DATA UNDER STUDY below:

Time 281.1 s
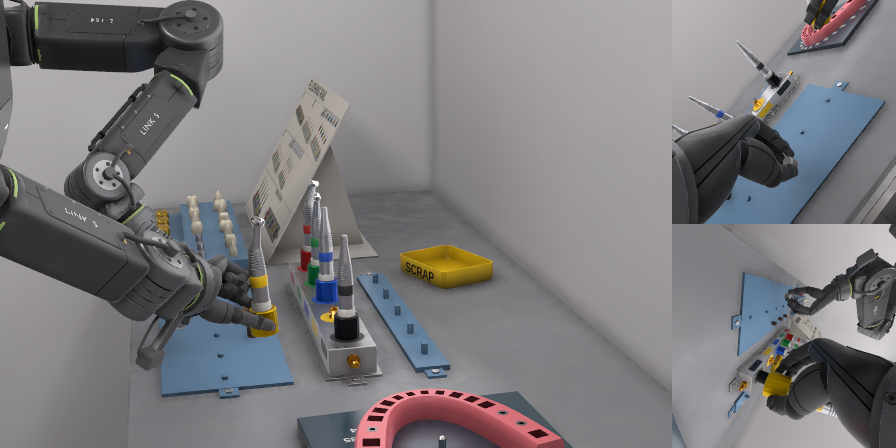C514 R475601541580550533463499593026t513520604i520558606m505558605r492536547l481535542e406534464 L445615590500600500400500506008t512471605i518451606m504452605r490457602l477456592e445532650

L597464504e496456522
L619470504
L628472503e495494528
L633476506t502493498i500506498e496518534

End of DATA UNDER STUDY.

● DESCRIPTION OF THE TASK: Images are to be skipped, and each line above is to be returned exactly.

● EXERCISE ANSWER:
Time 281.1 s
C514 R475601541580550533463499593026t513520604i520558606m505558605r492536547l481535542e406534464 L445615590500600500400500506008t512471605i518451606m504452605r490457602l477456592e445532650

L597464504e496456522
L619470504
L628472503e495494528
L633476506t502493498i500506498e496518534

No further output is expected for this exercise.